Once that's done, then the toxic side can simply be shuttered, and all its debts and obligations disappear. The parent company might have to hand it to administrators who can (very rarely, and only if there's recent evidence of egregious behaviour) claw back a little money from parent-company shareholders, but if it can be argued it collapsed because the profits weren't there to be made (the Universal Service Obligation is a great help there), then they can't.

So IDS's job may have been a tricky one - it would take a lot of tedious juggling to invisibly separate the two sides of Royal Mail. Splitting accounts, assets, payrolls etc., and stripping the property assets, without affecting the appearance of business-as-usual, can't be easy. So it would be hardly surprising if side-issues, such as industrial relations or delivering post, were forced to take a back seat.

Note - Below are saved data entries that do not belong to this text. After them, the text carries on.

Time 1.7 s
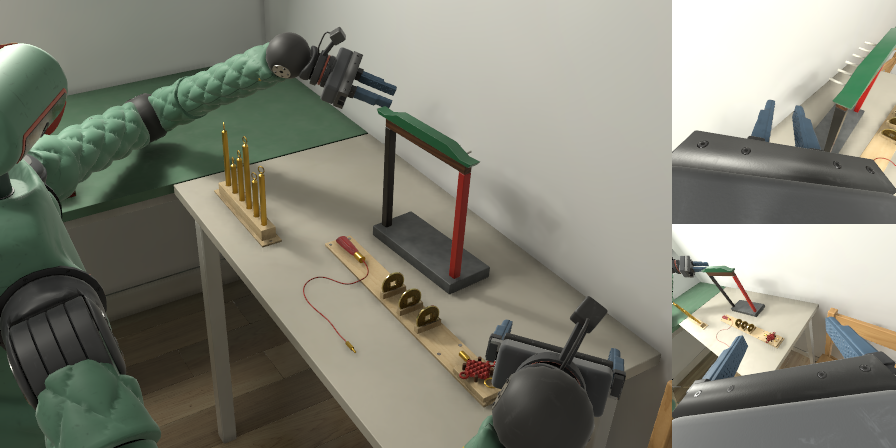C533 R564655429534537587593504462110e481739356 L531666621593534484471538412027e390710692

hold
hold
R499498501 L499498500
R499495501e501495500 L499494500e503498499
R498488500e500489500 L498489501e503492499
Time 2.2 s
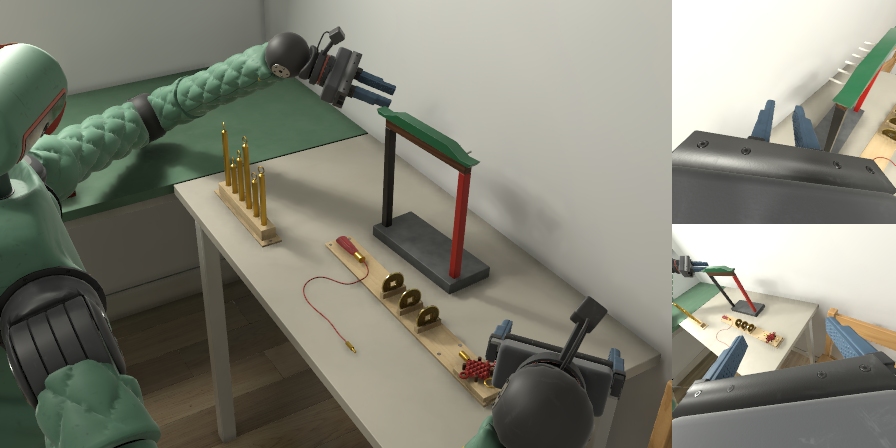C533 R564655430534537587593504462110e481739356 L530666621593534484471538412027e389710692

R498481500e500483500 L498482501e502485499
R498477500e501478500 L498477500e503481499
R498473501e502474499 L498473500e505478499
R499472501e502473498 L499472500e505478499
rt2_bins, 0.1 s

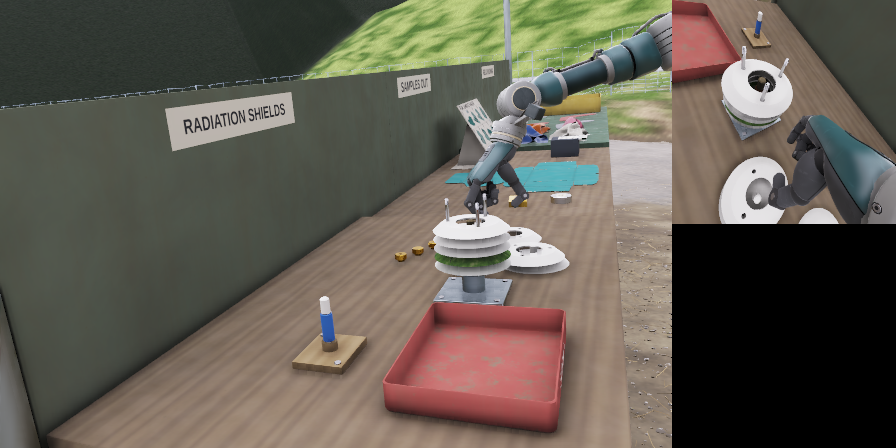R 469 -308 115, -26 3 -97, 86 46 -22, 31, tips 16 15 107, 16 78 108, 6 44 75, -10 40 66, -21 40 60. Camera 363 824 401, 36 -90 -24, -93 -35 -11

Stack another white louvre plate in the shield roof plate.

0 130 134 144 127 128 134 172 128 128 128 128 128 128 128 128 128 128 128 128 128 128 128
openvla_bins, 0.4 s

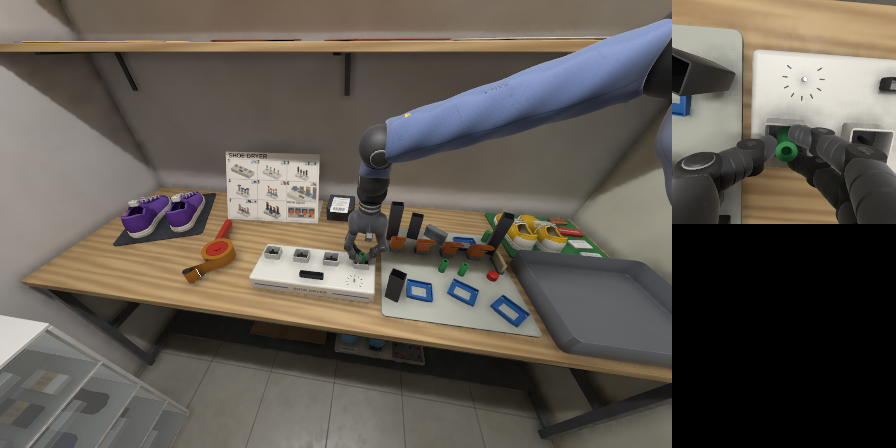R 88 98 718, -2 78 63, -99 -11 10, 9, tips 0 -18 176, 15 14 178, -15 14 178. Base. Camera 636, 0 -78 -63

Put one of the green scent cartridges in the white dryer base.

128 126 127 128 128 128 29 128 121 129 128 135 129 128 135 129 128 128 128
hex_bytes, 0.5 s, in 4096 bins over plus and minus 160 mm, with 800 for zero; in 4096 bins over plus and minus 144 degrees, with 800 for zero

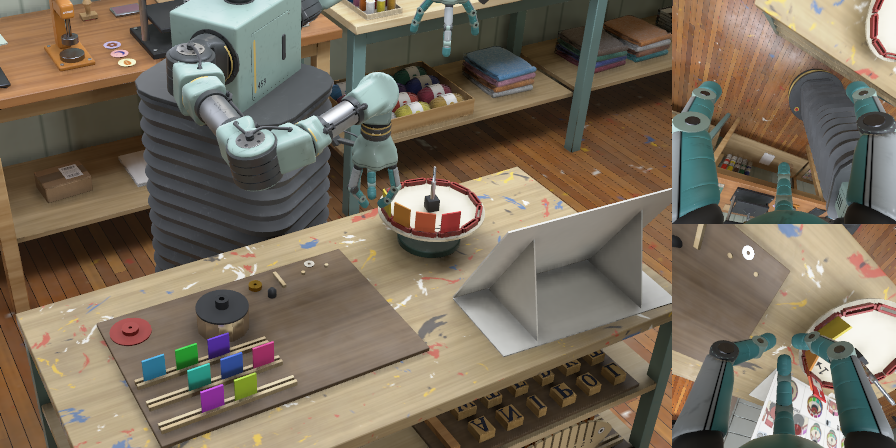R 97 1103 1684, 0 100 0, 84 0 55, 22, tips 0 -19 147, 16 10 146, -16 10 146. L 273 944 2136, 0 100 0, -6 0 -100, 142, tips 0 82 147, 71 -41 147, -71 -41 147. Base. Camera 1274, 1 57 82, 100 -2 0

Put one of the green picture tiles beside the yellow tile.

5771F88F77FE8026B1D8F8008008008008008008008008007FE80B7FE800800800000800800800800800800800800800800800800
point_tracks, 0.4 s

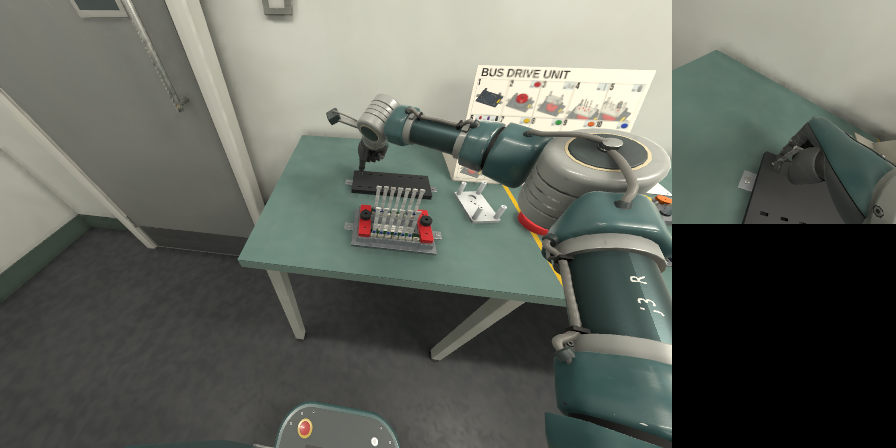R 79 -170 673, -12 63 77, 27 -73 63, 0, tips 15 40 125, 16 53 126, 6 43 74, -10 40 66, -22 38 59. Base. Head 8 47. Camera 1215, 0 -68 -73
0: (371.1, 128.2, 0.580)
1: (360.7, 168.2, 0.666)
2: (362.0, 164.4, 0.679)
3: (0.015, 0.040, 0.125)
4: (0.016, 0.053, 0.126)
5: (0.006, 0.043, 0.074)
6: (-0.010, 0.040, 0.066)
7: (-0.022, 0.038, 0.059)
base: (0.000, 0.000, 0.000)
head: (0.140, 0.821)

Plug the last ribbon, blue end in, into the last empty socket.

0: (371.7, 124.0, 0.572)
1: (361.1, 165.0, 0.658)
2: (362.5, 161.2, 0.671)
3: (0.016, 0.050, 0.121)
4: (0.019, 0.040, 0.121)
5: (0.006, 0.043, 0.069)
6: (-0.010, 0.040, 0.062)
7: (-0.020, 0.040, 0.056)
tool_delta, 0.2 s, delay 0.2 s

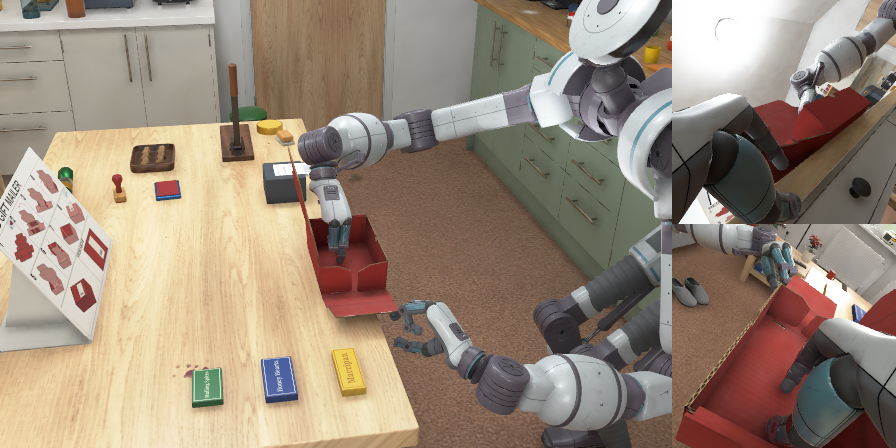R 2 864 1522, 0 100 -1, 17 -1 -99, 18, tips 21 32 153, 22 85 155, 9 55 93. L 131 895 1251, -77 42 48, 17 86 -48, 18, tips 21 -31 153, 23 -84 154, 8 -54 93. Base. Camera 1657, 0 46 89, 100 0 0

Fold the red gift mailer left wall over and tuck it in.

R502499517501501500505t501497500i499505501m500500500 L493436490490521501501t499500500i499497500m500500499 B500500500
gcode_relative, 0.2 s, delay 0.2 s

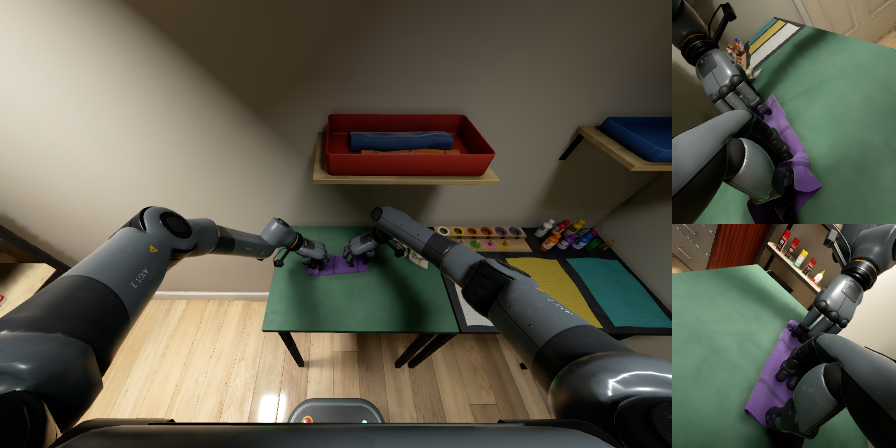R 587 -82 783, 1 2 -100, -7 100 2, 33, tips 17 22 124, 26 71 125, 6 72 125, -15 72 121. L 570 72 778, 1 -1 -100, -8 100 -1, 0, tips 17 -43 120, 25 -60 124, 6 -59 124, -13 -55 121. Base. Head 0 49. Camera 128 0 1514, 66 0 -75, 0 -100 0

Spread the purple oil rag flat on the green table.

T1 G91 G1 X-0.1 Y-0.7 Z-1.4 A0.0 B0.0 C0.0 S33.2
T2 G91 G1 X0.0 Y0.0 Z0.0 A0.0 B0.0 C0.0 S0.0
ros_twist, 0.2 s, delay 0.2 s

But if that's what they've done, then can then trickle along to Parliament and ask for the Universal Service Obligation to effectively disappear, on threat of shuttering Royal Mail. Parliament will then have to decide what to do. It might, indeed, do away with the whole idea of post, as we know it and, as in some parts of the world, decide it's sufficient to have a community mailbox within a few miles of any address and deliver whenever it's "practicable" (which might be an improvement on the nothing we've got now).

Or it mightn't wait for Royal Mail to shutter itself, and renationalise it, instead. Or as is more customary these days, hand it to an offshore concern along with a juicy sweetener (see much of the "British" steel/car/battery industries and, in all likelihood, Thames Water again), and let some other government sort it all out.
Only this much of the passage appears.